Sunday, April 10, 2016

Junk | M83



With the release of M83's seventh studio, frontman Anthony Gonzalez is in some hot water with bullheaded fans and critics. Why? Because Junk is different. It has defined climaxes and a splash of pop sensibility, passing as a mutant lovechild of unpopular electronica (the kind you won't be hearing at your local nightclub, for better or for worse) and M83 of days past. It's not a grandiose concept album like the band's last, and it's certainly not what they know and love from M83. But the band's last album pointed towards the direction Junk took, so this shouldn't come as a shock. Furthermore, this set is still a strange one -- something else that shouldn't come as a shock and should make fans happier than they are.
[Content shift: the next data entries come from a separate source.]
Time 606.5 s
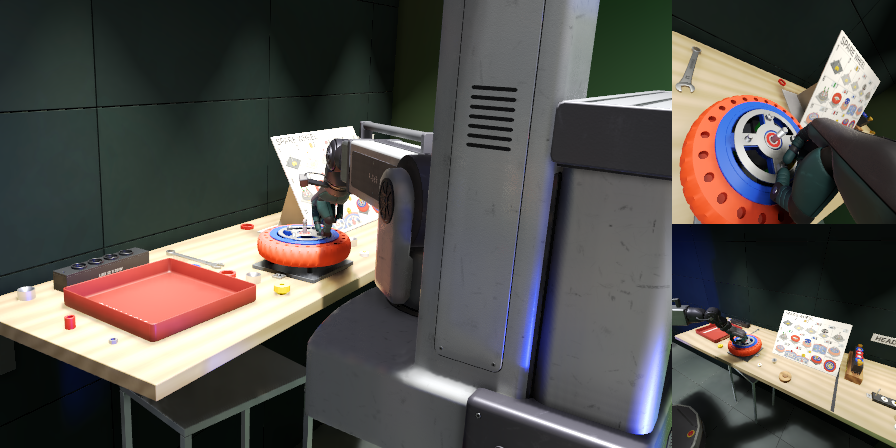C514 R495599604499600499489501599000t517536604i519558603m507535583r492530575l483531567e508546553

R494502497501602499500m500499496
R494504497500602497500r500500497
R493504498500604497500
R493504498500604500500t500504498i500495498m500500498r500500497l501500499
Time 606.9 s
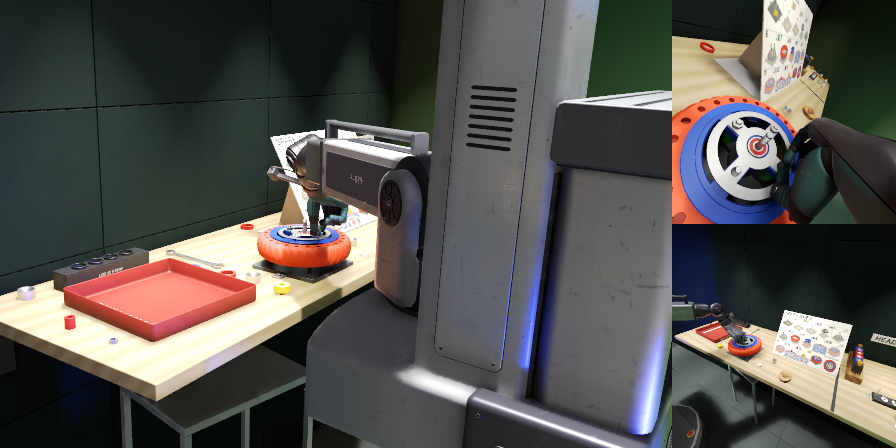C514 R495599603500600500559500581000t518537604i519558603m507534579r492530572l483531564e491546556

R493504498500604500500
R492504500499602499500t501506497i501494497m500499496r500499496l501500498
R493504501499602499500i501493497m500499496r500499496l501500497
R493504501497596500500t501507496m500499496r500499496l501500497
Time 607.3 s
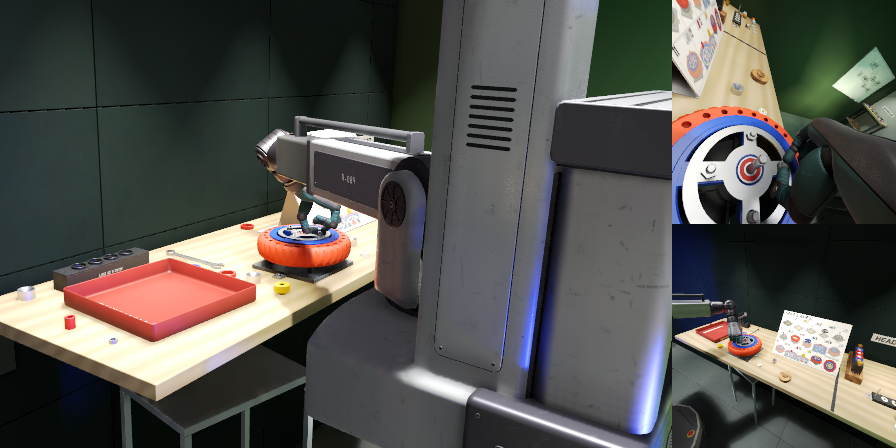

In fact, his career trajectory has been nothing but strange. While it was the subject of critics' highest praises for almost a decade and already had five albums in its back catalog by 2011, M83 didn't truly break through until that year's "Midnight City," the crowning jewel of its massive double-disc album Hurry Up, We're Dreaming that is often cited as the track that set the current trends of quality pop music into motion -- the pop music, by the way, that he told Pitchfork "is just awful" and makes him "want to puke." (A little dramatic, he is.) 

Where did the band go after that? To the top of festival billings but to the back of people's minds, as the band made minor ripples on the surface with soundtracks for Oblivion, a Tom Cruise-fronted film received with lukewarm critical response, and a 2013 French film written and directed by Gonzalez's brother that IMDb describes as a tale of "a young couple and their transvestite maid [as they] prepare for an orgy." For its major return, Gonzalez and his gang dropped the cover art for this album and the odd banger "Do It, Try It," both reaffirming the band's eccentricity (as if that orgy movie soundtrack already didn't).

Junk is an experience, to say the least. It's part '80s television score, part intergalactic ambiance, part nostalgia trip, and largest part mess -- and it's unapologetic in being such. Gonzalez knows how to make even the set of his most formulated tracks seem unorganized, each new turn taken on a coincidentally appropriate whim. In the case of this set's lead single, a mess of piano keys and vocoder-laced vocals (he favors synthesization and heavy reverberation that make him and his feature vocalist sound as if they're singing in a cave, if you lot couldn't tell at this point) barrel into blaring synthesized extravaganzas. For "Go!," it means a smash-worthy chorus veering into a guitar solo integrated among the madness. And "Moon Crystal" goes for that coveted late twentieth century sitcom jugular; all it's missing are the awkward over-the-shoulder poses and title cards.

Moments of sticky saccharin and blasts of utter euphoria ("Road Blaster," the space-age "Laser Gun," "Bibi the Dog") are counteracted with glistening nostalgia. "Solitude" sprawls across six minutes, filled with an overwhelming sense of loneliness. Halfway through its run time, an orchestra of strings and guitars take the baton from the first half's cavernous, space-age production -- a transition that seems messy on paper but actually plays out quite nicely.  And closing out the album on its most somber reflection, "Sunday Night 1987" wraps up the introspective drive down memory lane before a sad horn solo draws the album to a close on a much more peaceful note than it began on.

Nowadays, it's easy to say that an artist borrows from the '80s. Taylor Swift did it, La Roux did it better, and Carly Rae Jepsen did it the best. But Gonzalez was specific in his target sound for this one: '80s television. Yes, straightforward, disposable 90-second tracks that have no business being compared in any way, shape, or form to M83-style complex blanket of production. Yet here we are, and he's done the impossible, revolutionizing the most basic of influences into orchestrated madness. It was a very strange target for which to aim, but as we've already determined, strange is nothing new for him. Mix in the space music and slurred, echoed vocals, and you have yourself a cocktail only M83 could throw together, even it is sometimes more blindly enjoyable than comprehensible.

Junk is available now under Mute Records.